If this number is higher than the stock’s current trading price, the company could be an investment for the cigar butt. Even if the company is doing poorly, in the worst-case scenario a final liquidation would pay shareholders more than the company is currently selling. This makes it a potentially profitable short-term investment.

Pros and cons of investing in the cigar butt

investment of cigar butts

It is vital to understand that investing in your cigar butt is not an investment of value. You are not looking for a long-term investment in good companies that trade below their true value. Instead, you’re looking for weak companies that are likely to experience one last jolt in value. Unlike value investing, this is a short-term strategy.

The benefit of this approach is that it can give you a good source of quick income. Cigar butt companies are a way to make quick profits with relatively small investments. While a given profit margin will usually be quite small, you can make many of these investments given their turnaround.
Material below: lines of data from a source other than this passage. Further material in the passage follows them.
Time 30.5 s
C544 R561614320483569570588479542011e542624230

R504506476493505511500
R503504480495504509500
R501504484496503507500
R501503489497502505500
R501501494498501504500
But don’t let the lure of quick money fool you. There are many very real downsides to investing in cigar ass, which is pretty much always the case with investment strategies that focus on market timing. As Buffet explained in the same letter to shareholders cited above:

“Unless you’re a liquidator, this kind of approach to buying companies is foolish. First, the original ‘bargain’ price probably won’t turn out to be a bargain after all. solved a problem that another surface: there’s never just one cockroach in the kitchen. Second, any head start you secure will quickly be eroded by the low returns the company earns.
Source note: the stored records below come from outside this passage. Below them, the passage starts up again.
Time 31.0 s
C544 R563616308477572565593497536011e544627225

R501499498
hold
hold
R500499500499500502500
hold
For example, if you buy a business for $8 million that can be sold or liquidated for $10 million, and you go about both options promptly, you can make a high return. But the investment will disappoint if the company is sold for $10 million over ten years and has earned and distributed only a small percentage of the costs annually in the meantime. Time is the friend of wonderful business, the enemy of mediocre.”

In other words, of the many issues here, two are key: First, any other investor can calculate NCAV as well. So if the entire market thinks this stock is only worth $1, even though the NCAV formula says the company could liquidate for $1.50, it’s worth asking why. The answer usually has to do with problems in the underlying business, problems that mean your increased profits won’t come easily…if at all.
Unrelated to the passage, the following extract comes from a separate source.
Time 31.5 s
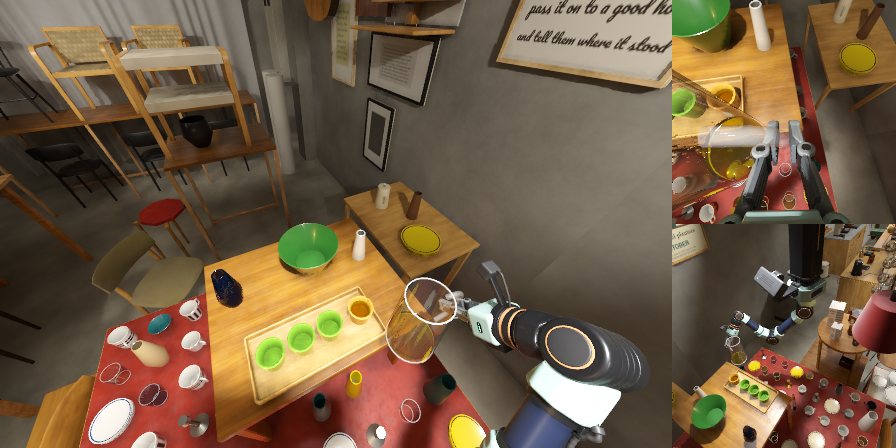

Even if it does, it is not known in what period of time. People work hard to save even failing businesses. There is absolutely no guarantee that this company will fail and if it does there is no guarantee that it will anytime soon. You could be stuck keeping this stock rolling for years. Even if you end up making that $0.25 per share profit, the opportunity cost of investing over the long term will be substantial.

Cigar butt investing is an interesting approach and one that Warren Buffet credits with making his first million. However, there’s a reason it now warns investors and shares the same risk profile as any other strategy that promises to time the market.

The bottom line

investment of cigar butts

Cigar butt investing is a short-term investment strategy where you buy undervalued shares in troubled companies. When it works, you can get a last gasp of value from short-term trading. It’s one of many investment strategies you may want to consider for your portfolio.

Tips for investing

  • There are many smart ways to trade and invest, but if you’re not sure which direction to take, you may want to consider working with a financial advisor. A professional can help you create an investment strategy that fits your long-term goals. Finding a financial advisor doesn’t have to be difficult. SmartAsset’s free tool matches you with up to three vetted financial advisors serving your area, and you can interview your advisors at no cost to decide which one is right for you. If you’re ready to find an advisor who can help you reach your financial goals, get started now.

  • It’s probably not a good idea to try and time the transfer market as it can cause a lot of pain if you don’t know what you’re doing and even the pros can lose their shirts.

Photo credit: ©iStock.com/courtneyk, ©iStock.com/shironosov, ©iStock.com/PeterPhoto

The post Cigar Butt Investing: Warren Buffett Strategy first appeared on the SmartAsset Blog.